Home Credit Default Risk Competition
The space occupied by the data set on the disk is 2.5 GB and the content of the data set is as follows;
The data consists of 7 different tables and when each sub-table goes down, individual customer transactions are multiplexed. There is only one Unique ID belonging to a customer and these customers have more than one transactions in the sub-tables.
- Application table contains 307.511 observations, besides it has 122 features.
- Bureau table contains 1.716.428 observations, while it has 17 features.
- Bureau & Balance contains 27.299.925 observations, while it has 3 features.
- Previous table contains 1.670.214 observations, besides it has 37 features.
- POS Cash Balance table contains 10.001.358 observations, and it has 8 features.
- Installments Payments table contains 13.605.401 observations, while it has 8 features.
- There are 3.840.312 observations and 23 feature in the Credit Card Balance table.
First of all, the variables were defined along with the detailed EDA outputs and all the steps within the scope of the project were reported on github.
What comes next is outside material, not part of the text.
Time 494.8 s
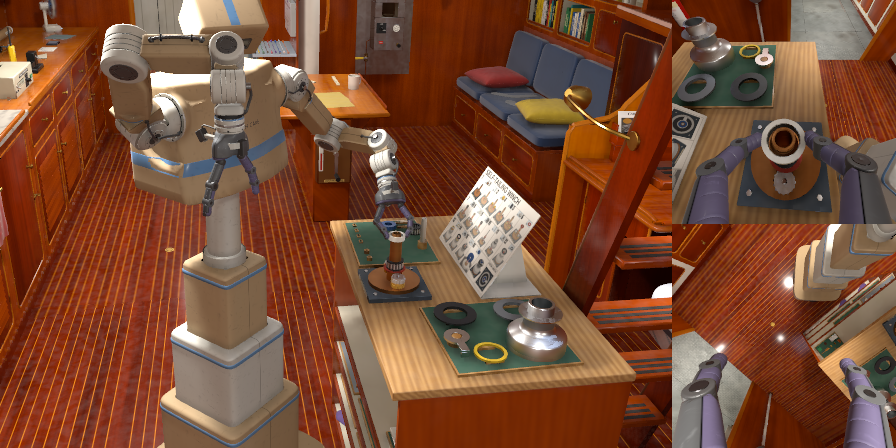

The tables we mentioned above are combined with the Application table by looking at the various characteristics of their variables. The reason for doing this is that the Application table is the main table.
Throughout the project, new variables were tried to be produced as much as possible and the effect of the generated variables on the model estimation result was observed.
Due to the large number of observations, a Debug mode that can be controlled with CLI was developed and the errors that occurred were tried to be corrected.
After data pre-processing, the images of the train and test sets are taken from the RAM to the Disk environment and the future processes are guaranteed.
The project also includes the Makefile file. Using Makefile, frequently repeated operations (model train, predict, tune, github commit, push, update, kaggle submit) are made functional using a single command over the terminal.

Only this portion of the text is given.